I have been interested in analysing temperature trends measured by weather stations in the Sahara region. This is for two main reasons. The first is that with so little humidity in the atmosphere any effects caused just by increases in CO2 concentrations should be more evident. Water vapor is the Earth’s dominant greenhouse gas and any changes in humidity either naturally or perhaps linked to climate feedbacks are difficult to untangle from CO2 increases. Consequently arid places with little changes in humidity should help to reduce this uncertainty. The second reason is that the Sahara has not seen such massive human development as seen in other places. I have downloaded the HADCRU station data released in July 2011 from the Met Office available here. I have also been using and modifying the PERL files kindly provided which are used to calculated the gridded data for global temperature “anomalies”. The details of this are taken from the HadCru site below.

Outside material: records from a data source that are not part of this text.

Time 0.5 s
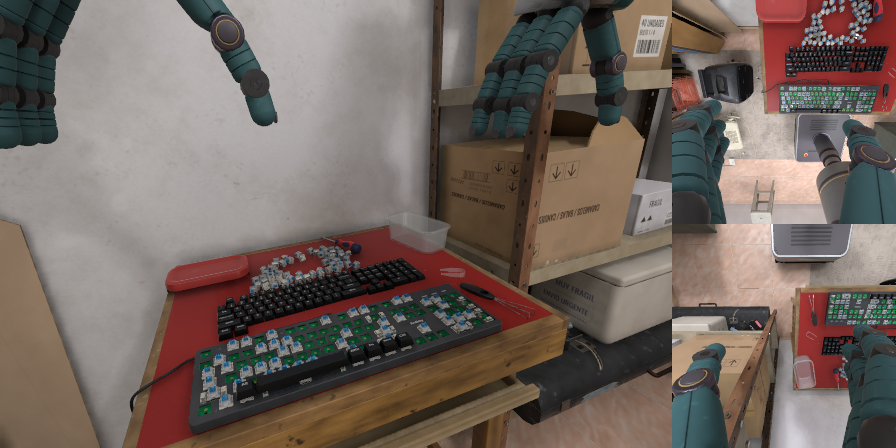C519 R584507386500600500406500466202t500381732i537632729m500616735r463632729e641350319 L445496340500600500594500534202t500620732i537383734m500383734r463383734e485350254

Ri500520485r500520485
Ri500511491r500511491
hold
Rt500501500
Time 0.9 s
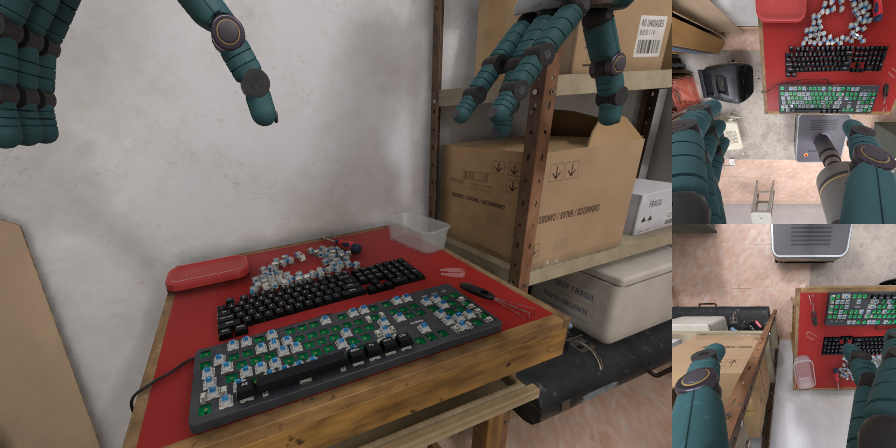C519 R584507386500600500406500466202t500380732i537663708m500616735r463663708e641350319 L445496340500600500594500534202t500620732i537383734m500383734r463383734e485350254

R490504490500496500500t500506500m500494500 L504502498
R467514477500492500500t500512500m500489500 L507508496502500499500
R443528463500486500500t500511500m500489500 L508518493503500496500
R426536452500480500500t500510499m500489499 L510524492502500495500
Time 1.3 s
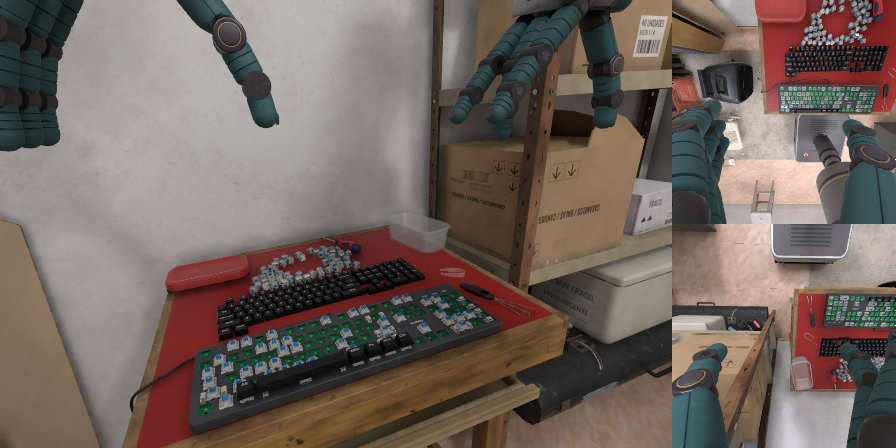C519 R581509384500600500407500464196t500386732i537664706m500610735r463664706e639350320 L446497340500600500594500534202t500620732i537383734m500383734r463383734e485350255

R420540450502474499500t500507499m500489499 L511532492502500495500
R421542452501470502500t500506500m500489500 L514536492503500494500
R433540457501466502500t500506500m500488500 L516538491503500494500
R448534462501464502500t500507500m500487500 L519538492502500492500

“Stations on land are at different elevations, and different countries estimate average monthly temperatures using different methods and formulae. To avoid biases that could result from these problems, monthly average temperatures are reduced to anomalies from the period with best coverage (1961-90). For stations to be used, an estimate of the base period average must be calculated. Because many stations do not have complete records for the 1961-90 period several methods have been developed to estimate 1961-90 averages from neighbouring records or using other sources of data. “
To identify relevant Saharan stations for the study, I selected those stations whose latitude and longitude lie between LAT[15,28] and LON[-12,30]. When doing this I noticed that the files actually use Lon positive heading west which is oposite to normal so I had to correct for this. Each station was also required to have data covering at least the period 1960 – 2000. There were 18 stations which satisfied these criteria as follows:
IN SALAH Algeria TAMANRASSET Algeria BILMA Niger AGADEZ Niger TESSALIT Mali KIDAL Mali TOMBOUCTOU Mali GAO Mali NIORO DU SAHEL Mali NARA Mali HOMBORI Mali MENAKA Mali BIR MOGHREIN Mauritania TIDJIKJA Mauritania SEBHA Libya KUFRA Libya DAKHLA Egypt FAYALARGEAU Chad
For each of these stations the data provide the average monthly temperature over time and the calculated “normals” and standard deviations. Using these temperature values and after subtracting the “normals”, the anomalies for each of the 18 stations are then calculated. An example “snippet” from the station file for FAYALARGEAU, Chad is shown below
Number= 647530 Name= FAYALARGEAU Country= CHAD Lat= 18.0 Long= -19.1 Height= -999 Start year= 1946 End year= 2007 First Good year= 1946 Source ID= 10 Source file= Jones+Anders Jones data to= 1977 Normals source= Data Normals source start year= 1961 Normals source end year= 1977 Normals= 20.2 22.5 26.1 30.6 33.0 34.0 33.1 32.7 32.6 29.4 24.6 21.3 Standard deviations source= Data Standard deviations source start year= 1946 Standard deviations source end year= 1977 Standard deviations= 1.6 1.8 1.6 1.2 1.2 0.9 0.9 1.0 1.2 1.3 1.6 1.6 Obs: 1946 21.9 21.2 26.4 31.8 35.3 35.4 34.3 33.7 34.1 31.2 27.2 22.3 1947 20.9 26.7 26.8 31.2 34.4 36.0 35.0 34.5 34.0 30.9 25.2 23.3 1948 21.4 22.8 23.7 -99.0 34.9 35.4 34.2 33.9 -99.0 28.6 23.7 19.2 1949 20.2 19.7 26.3 28.9 34.0 33.5 32.5 -99.0 31.3 28.8 24.7 19.0 .......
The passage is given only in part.